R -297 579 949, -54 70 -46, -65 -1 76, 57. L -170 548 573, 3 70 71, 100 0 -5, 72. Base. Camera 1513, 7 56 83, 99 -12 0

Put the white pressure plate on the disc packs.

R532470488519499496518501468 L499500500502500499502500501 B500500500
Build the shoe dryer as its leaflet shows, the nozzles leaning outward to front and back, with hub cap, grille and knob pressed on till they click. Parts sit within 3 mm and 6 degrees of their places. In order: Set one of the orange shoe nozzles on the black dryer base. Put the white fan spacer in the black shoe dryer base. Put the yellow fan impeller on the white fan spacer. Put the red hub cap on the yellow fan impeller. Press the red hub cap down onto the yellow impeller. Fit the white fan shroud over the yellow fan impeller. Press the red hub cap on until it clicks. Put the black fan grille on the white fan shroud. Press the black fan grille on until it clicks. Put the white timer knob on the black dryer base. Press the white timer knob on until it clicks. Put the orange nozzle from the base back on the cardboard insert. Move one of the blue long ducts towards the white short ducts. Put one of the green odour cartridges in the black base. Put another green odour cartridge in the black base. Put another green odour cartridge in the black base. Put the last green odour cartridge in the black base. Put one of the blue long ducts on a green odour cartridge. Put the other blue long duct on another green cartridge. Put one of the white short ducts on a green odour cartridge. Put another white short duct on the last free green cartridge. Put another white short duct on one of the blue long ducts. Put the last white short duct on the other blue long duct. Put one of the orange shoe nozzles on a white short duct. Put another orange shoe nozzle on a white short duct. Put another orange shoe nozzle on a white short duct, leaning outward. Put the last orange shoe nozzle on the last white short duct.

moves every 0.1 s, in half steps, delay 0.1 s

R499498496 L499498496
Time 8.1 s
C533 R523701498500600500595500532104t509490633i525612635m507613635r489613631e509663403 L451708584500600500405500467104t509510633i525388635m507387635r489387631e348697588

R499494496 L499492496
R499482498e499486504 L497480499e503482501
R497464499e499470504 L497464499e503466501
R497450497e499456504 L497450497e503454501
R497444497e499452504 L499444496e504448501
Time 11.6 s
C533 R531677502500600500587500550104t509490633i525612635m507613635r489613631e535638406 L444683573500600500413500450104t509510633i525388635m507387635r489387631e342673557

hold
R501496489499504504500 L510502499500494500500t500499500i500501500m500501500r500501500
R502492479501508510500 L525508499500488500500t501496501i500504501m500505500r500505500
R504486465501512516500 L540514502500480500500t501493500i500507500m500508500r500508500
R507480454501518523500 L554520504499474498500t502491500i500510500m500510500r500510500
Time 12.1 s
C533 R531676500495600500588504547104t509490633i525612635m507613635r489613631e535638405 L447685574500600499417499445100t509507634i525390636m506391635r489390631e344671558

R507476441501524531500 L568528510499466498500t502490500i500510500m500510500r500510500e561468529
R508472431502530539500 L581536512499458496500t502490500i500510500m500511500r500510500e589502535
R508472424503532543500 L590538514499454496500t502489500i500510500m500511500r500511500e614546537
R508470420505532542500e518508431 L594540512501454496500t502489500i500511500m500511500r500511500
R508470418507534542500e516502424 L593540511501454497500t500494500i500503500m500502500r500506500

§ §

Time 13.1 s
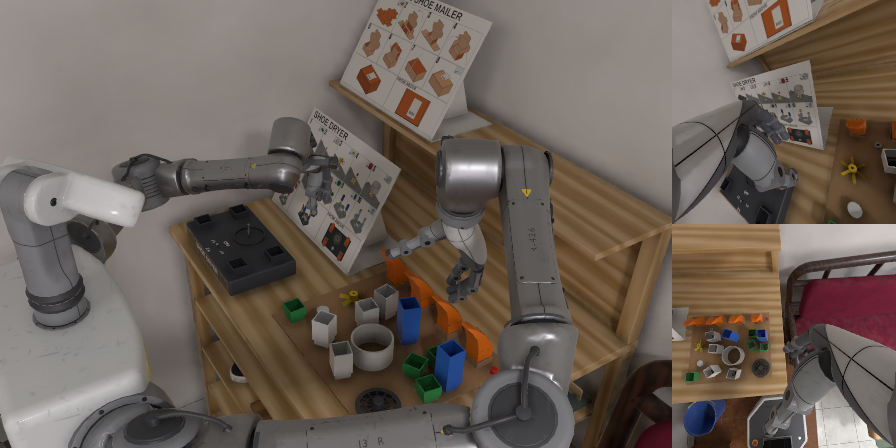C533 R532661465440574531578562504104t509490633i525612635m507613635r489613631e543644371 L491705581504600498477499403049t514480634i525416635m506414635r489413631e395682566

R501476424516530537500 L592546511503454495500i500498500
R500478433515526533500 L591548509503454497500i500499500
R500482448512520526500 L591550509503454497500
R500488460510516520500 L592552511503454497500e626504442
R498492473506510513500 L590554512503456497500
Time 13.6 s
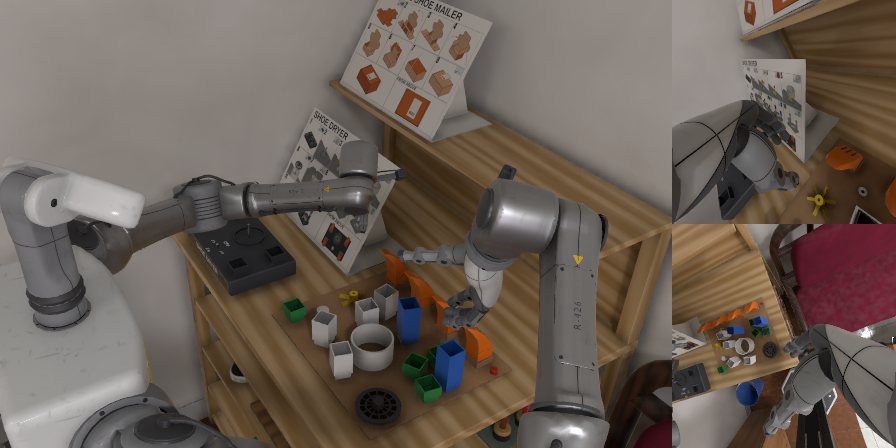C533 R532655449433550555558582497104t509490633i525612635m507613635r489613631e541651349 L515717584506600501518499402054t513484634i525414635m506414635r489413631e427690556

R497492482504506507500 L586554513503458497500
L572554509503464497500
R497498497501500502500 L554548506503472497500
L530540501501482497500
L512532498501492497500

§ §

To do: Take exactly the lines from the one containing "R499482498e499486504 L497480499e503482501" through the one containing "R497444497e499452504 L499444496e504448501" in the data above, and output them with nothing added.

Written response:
R499482498e499486504 L497480499e503482501
R497464499e499470504 L497464499e503466501
R497450497e499456504 L497450497e503454501
R497444497e499452504 L499444496e504448501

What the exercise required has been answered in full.